New York State Changes
NY State has added a new e-file requirement for individual taxpayers. Individual taxpayers who file their own returns using tax software are generally required to file electronically. A taxpayer who is required to e-file and fails to do so will be subject to a penalty and will not be eligible to receive interest on any overpayment until the return is filed electronically. They say that if your software supports the e-filing of your return, you must e-file, and if you are required to e-file but you file on paper instead, you may be subject to a $25 penalty. Looks like NY State is serious about automation and reducing paperwork. Why then have they discontinued the Form IT-150 short form (two pages), and now require the four-page Form IT-201 for full-year residents? Why not just reform the tax system and reduce the amount of paperwork that way?

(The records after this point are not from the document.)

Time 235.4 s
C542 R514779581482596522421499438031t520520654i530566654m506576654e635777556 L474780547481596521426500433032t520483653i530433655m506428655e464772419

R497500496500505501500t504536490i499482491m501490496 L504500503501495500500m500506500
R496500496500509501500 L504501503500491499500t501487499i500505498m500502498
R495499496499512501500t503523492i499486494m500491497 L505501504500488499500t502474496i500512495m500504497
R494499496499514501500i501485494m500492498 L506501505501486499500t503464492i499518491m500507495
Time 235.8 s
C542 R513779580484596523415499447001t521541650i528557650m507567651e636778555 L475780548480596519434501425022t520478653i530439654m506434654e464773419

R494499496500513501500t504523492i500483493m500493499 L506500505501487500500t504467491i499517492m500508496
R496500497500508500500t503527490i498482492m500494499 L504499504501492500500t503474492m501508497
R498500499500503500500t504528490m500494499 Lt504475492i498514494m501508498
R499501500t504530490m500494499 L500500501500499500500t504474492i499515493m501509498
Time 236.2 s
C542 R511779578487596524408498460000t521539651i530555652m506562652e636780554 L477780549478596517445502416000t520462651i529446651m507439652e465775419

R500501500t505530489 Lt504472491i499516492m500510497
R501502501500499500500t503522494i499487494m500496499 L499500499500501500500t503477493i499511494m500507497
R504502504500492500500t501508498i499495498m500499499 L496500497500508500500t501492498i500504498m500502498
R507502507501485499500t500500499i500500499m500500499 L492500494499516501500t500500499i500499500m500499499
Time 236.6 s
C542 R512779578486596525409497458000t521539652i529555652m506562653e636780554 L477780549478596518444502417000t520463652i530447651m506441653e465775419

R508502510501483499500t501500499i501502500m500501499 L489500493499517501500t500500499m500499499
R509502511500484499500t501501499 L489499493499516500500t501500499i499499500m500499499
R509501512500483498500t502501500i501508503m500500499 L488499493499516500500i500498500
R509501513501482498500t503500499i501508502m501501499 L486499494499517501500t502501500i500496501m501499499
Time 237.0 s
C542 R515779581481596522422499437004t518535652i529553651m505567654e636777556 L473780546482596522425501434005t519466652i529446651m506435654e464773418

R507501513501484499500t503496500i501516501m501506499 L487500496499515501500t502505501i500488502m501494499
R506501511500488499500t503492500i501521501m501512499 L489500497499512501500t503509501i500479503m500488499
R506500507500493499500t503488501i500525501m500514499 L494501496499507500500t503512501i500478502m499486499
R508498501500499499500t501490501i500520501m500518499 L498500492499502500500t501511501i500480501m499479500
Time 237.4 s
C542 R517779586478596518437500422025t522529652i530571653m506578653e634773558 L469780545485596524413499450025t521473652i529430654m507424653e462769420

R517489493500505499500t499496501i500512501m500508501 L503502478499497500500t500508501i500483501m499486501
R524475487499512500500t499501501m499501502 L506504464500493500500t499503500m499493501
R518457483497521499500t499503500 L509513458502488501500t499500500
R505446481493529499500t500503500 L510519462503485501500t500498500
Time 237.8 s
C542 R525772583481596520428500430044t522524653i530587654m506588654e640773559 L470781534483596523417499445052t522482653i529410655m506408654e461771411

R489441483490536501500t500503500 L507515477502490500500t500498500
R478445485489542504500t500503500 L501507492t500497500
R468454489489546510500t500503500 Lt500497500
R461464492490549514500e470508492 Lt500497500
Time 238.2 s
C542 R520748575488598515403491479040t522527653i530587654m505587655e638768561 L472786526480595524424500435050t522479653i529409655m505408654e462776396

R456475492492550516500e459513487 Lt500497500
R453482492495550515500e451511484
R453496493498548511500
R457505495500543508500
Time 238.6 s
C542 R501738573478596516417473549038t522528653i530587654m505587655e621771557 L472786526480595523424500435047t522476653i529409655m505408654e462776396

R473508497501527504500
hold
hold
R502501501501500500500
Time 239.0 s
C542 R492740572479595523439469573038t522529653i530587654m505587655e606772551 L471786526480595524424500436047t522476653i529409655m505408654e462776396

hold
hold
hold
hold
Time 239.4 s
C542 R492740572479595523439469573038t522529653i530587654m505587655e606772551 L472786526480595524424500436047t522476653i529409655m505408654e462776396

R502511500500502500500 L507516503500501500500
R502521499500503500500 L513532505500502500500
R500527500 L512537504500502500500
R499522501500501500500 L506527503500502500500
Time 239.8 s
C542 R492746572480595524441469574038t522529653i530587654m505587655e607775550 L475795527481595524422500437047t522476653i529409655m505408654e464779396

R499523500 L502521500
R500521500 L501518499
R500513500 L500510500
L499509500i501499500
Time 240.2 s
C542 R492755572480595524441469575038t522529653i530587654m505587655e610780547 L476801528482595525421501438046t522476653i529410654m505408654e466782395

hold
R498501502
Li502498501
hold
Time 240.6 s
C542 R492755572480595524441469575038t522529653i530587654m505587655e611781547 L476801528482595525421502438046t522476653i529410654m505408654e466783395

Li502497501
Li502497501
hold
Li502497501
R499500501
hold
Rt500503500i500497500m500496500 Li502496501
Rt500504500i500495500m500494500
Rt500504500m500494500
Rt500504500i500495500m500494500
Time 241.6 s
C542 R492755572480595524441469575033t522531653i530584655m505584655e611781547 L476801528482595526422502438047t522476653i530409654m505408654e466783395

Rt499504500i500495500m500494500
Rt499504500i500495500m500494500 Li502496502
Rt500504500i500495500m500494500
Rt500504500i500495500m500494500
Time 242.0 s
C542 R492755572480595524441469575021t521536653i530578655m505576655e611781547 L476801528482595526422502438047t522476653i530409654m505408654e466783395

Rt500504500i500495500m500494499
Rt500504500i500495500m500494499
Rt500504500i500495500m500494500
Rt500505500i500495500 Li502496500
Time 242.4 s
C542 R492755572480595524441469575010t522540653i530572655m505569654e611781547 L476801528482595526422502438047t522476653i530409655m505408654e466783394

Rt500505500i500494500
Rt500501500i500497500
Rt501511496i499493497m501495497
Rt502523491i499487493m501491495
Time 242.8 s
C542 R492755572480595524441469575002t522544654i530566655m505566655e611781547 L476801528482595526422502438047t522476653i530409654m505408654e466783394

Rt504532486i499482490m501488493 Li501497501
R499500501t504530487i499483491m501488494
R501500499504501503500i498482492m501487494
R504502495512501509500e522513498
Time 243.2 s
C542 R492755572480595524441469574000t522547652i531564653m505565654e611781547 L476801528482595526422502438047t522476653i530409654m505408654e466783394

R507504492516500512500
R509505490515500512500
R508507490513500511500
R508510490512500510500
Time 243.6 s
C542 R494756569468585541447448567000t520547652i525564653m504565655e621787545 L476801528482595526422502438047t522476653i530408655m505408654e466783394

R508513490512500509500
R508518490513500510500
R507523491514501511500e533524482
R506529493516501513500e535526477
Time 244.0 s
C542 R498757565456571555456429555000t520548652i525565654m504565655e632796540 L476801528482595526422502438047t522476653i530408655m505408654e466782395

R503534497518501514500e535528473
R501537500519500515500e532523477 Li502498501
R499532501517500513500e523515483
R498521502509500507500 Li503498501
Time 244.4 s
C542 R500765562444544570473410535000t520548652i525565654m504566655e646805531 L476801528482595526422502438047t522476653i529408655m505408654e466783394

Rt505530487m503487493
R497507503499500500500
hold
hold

Cost Basis Reporting – Valuable, But Not Entirely Accurate
We are hearing lots of talk about the new cost basis reporting by custodians, and confusion for taxpayers. The Form 1099Bs that are used for reporting security sales now include the original cost of the security or cost basis for the security sold (stock, bond, mutual fund, etc.). New legislation that took effect January 1, 2011, now requires the custodian to report this information to the IRS. This cost basis information is quite valuable for the taxpayer preparing income taxes because it eliminates the need to go back over months and years of statements showing when and for how much the security was purchased and reinvested capital gains and dividends, all of which go into the cost basis.
My first experience was enlightening. The cost basis for several mutual funds sold was accurate. They were purchased four years ago and reinvested all dividends and capital gain distributions. The US Treasury note that matured in 2011 at $18,000 was purchased in 2008 at a premium of about $19,300 because it carried an annual interest rate of almost 5%. The custodian showed a cost basis of $18,000.
Although the custodian included a notice that cost basis is furnished to the IRS, these securities I mentioned actually were not furnished to the IRS. Cost basis reporting is only for “taxable” (non-retirement) accounts. Cost basis is required for:
The cost basis information is valuable for the taxpayer, but not entirely reliable. The custodian has no knowledge of the cost basis of securities purchased through one custodian and transferred to another custodian. The responsibility for cost basis lies with the owner of the securities. Rockbridge Investment Management has historic cost information available for our clients upon request.
This year the filing deadline is April 17, 2012. Be sure to file by that date, or file a request for extension if your actual return is not ready. Be sure to estimate any amount owed and include it with the extension request. At least you will still have another six months to get your act together and get the proper return filed.